If leaven symbolizes sin, then as Jesus holds out the bread, saying to them, this is my body - he’s telling them that this is my sinless self. This is my body, unblemished - and I’m giving it to be broken for you, I’m offering myself, though innocent, on your behalf.
Then Jesus moves on to the cup - vs. 20, In the same way, after the supper he took the cup, saying, “This cup is the new covenant in my blood, which is poured out for you.
Jesus is holding out the cup filled with wine, declaring to them that this is the new covenant, the new promised agreement God is making with his people - and this covenant is ratified in Jesus’ blood. It’s the blood of Jesus that puts the agreement into affect.
Again, Jesus is holding out this cup to them - it’s poured out for you. I’m giving it for your sake. I’m offering my blood.
Connection to the Passover would have been clear to the disciples - the Passover meal included not just the unleavened bread but the lamb that had been sacrificed, it’s blood spread on the top and sides of the doorframe. The blood covered the Israelites - the angel of death, the destroyer would pass over their homes because of the blood.
1 Corinthians 5:7 again: Get rid of the old yeast, so that you may be a new unleavened batch—as you really are. For Christ, our Passover lamb, has been sacrificed.
It’s his blood that covers over us. His sacrifice enables us to escape death. His blood frees us.
Really is amazing how the Bible tells one consistent story, the Old Testament and the New Testament - everything points us to Jesus, and what we are remembering this week, his suffering, his death - his body without blemish broken for us, his blood poured out for us. So that we might escape enslavement to sin - live unleavened, that death might pass us over. And, of course, story continues Sunday as we rejoice in Jesus victory over sin and death.
Let me finish with this as we move into time of sharing in this “Passover meal” made new in Jesus - in both of these stories there is an offer that necessitates a response.
Israelites are given instructions to bake unleavened bread, sacrifice the lamb, placing its blood on the doorframes of their homes and then staying in those homes eating the meals, with their sandals on and belts tucked in, ready to go.
They could have chosen not to do that, to ignore the instructions - not bothered with smearing the blood on doorframes. Or decided to leave the house to walk around and see what was happening. They could have - and of course, they would have, along with the Egyptians, suffered the dire consequences.

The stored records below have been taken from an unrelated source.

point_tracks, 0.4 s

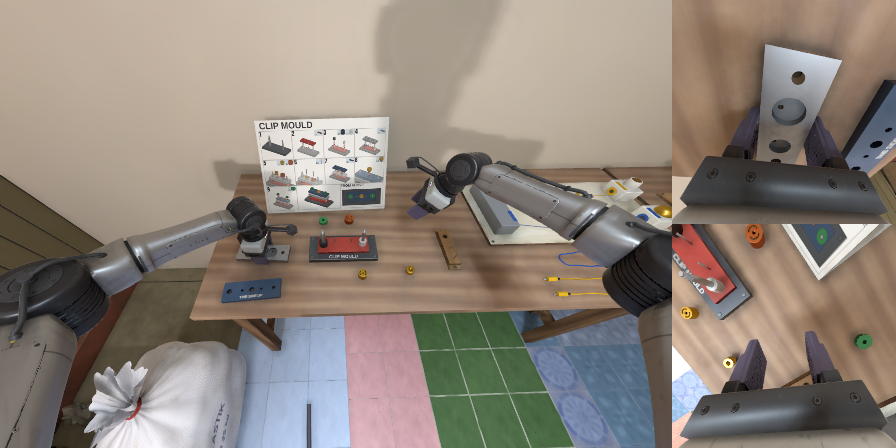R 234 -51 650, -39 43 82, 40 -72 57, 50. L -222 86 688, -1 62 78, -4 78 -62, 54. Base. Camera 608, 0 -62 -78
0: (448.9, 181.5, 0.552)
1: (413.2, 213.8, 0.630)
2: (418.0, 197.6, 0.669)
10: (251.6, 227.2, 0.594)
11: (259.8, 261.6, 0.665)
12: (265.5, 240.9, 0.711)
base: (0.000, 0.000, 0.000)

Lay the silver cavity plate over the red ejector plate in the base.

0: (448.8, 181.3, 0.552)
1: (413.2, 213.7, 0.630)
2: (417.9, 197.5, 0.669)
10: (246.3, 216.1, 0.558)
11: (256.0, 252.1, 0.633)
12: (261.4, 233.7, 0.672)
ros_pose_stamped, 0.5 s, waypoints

Here, too, Jesus makes an offer - in form of this bread and this cup. He is offering himself, his sinless self, his sacrificed body, his shed blood. This is what he explicitly says, as he holds out the bread, this is my body, given for you. This cup is the new covenant in my blood, poured out for you.
Question comes - what are we to do with his offering?...I think what we do with any gift offered to us that is incredibly precious, costly beyond measure - and yet, offered freely and fully - no fine print, no “catch”.

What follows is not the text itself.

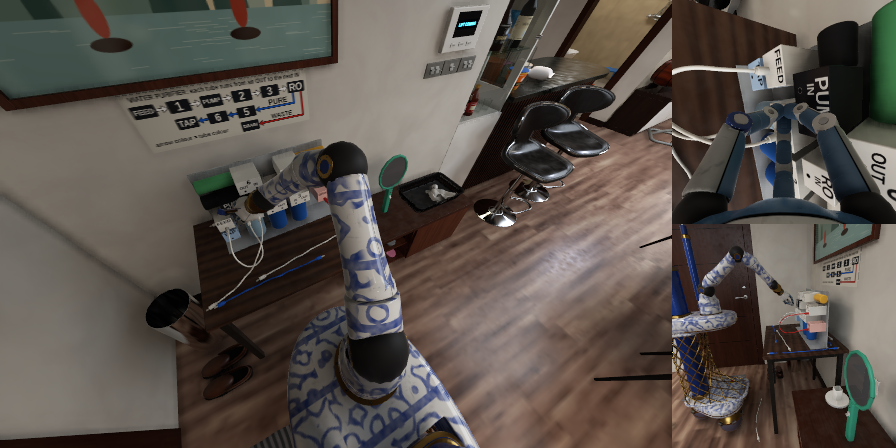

We take that offer and hold on to it. We receive wholeheartedly, please and thank you! We’d be fools not to - it’s really only pride that would prevent it.
To receive it as fully as we possibly can, with heartfelt gratitude - thank you, thank you, thank you.
This is my encouragement to you, as we move toward celebrating Communion, doing this in “remembrance of me.” To see this bread, this cup, as Jesus freely given offer of himself. And to simply receive it, trusting that there’s no conditions, you don’t have to earn it, prove yourself worthy of the gift, but in humble gratitude, receive it, grab it, claim it as yours. And give thanks.